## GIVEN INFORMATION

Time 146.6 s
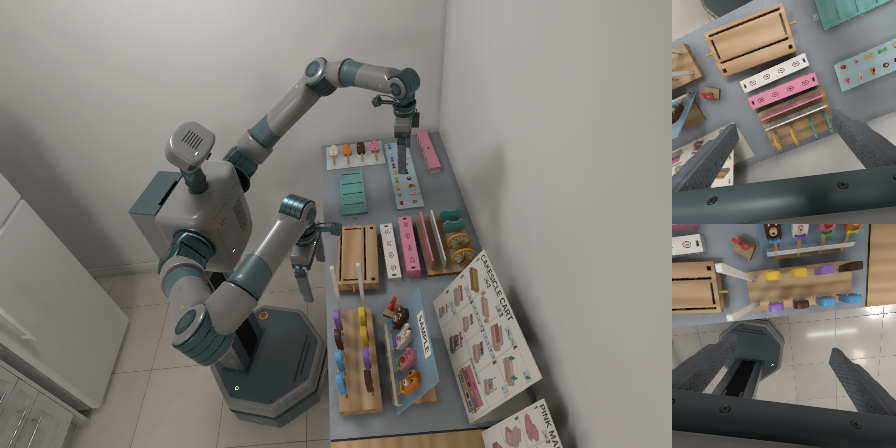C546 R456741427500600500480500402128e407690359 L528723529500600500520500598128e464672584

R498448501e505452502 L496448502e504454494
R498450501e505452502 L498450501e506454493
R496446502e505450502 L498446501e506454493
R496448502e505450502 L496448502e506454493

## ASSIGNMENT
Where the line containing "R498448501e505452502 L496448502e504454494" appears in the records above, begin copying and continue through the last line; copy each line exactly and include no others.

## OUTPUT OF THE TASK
R498448501e505452502 L496448502e504454494
R498450501e505452502 L498450501e506454493
R496446502e505450502 L498446501e506454493
R496448502e505450502 L496448502e506454493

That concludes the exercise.